The origin of the social media hashtag dates back to 2007 when Twitter user Chris Messina tweeted “how do you feel about using # (pound) for groups. As in #barcamp [msg]”, this caught on and soon evolved beyond the platform. Hashtags today are used across most social platforms especially Instagram, where they are commonly used in hopes of reaching a broader audience. Beyond the vain attempts to gain more likes or shares, hashtags have shown their real power by pushing an agenda. Whether it’s for a social or political movement, to help spread awareness or to harass others (read more on this below!), the hashtag has proven to be a useful tool, and with movements such as the #MeToo and #BlackLivesMatter, a lot of positive change has transpired as a result.
Recently controversy has been building around #LearnToCode, which started as a meme and turned into what is being described as targeted harassment. #LearnToCode started as a meme that was being directed at journalists from mainstream news outlets such as The Huffington Post and BuzzFeed News announced massive company layoffs. Due to both of these media outlets being left-winged, some conservative Twitter users started directed mocking messages at these journalists telling them to #LearnToCode. This was a direct response to previous media articles regarding the loss of jobs in the coal sector, with articles such as Can You Teach a Coal Miner to Code? Twitter was swift to act and called the barrage of tweets at these journalists, calling it targeted harassment and a clear violation of their terms of service. Twitter users who were targeting tweets at these journalists were receiving temporary bans for their actions. Where things began to get out of hand was when users would receive a ban just for using the hashtag altogether.

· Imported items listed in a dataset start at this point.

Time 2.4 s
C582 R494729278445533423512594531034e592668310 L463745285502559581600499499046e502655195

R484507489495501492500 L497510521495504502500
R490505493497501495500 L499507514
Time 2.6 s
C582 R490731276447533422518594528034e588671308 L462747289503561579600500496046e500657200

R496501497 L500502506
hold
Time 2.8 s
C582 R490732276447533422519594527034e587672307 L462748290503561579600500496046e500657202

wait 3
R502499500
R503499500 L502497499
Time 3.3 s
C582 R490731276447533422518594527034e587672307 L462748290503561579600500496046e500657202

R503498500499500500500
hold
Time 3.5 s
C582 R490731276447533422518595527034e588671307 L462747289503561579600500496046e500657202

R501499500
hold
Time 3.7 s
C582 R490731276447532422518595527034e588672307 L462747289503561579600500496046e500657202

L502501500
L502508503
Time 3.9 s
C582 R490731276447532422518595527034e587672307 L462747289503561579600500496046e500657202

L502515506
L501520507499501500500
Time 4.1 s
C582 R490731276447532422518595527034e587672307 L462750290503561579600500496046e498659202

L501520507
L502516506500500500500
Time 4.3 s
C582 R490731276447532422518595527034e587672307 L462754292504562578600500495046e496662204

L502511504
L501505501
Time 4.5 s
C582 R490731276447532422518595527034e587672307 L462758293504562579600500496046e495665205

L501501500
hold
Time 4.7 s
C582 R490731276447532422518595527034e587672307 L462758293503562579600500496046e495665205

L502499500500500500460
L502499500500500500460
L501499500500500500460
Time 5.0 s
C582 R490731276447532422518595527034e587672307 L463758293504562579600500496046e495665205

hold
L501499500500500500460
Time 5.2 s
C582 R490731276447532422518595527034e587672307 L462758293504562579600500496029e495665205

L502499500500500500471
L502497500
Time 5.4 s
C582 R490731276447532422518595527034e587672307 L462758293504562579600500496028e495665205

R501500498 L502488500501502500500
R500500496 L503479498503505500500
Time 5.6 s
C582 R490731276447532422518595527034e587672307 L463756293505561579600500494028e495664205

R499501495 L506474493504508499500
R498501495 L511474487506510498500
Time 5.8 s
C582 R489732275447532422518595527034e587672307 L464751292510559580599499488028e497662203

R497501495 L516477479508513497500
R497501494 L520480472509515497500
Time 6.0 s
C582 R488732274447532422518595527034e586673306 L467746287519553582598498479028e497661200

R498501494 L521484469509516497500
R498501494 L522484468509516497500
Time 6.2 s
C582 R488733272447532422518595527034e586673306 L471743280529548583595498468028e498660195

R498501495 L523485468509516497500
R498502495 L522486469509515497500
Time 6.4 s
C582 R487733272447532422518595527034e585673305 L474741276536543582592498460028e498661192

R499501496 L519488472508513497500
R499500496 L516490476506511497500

Global lead for legal, policy, and trust and safety at Twitter, Vijaya Gadde explained Twitter’s rationale behind banning users using the hashtag; “A lot of the accounts tweeting ‘learn to code’ were ban evaders, which means they’d previously been suspended. A lot of the accounts or tweets had other language in them like ‘day of the brick,’ ‘day of the rope,’ ‘oven ready’ — these are all coded meanings for violence against people. And so, in that particular case, we made the judgment call, and it is a judgment call, to take down the tweets that were responding directly to these journalists that were saying ‘learn to code’ even if they didn’t have a wish of harm specifically attached to them because of what we viewed as coordinated attempt to harass them … And we were worried that ‘learn to code’ was taking on a different meaning in that particular context.”
Whether you agree with Twitters actions regarding this controversy or if you find them biased or politically influenced, one thing is certain, the weight and power of hashtag are more than you might think. Hashtags have the ability to reach a large audience, unite us together, divide and isolate, inspire and encourage, and even raise awareness. Our actions online are not private and they do have an impact on whether it’s on ourselves or others, ultimately you’re responsible for your actions online and the consequences that follow.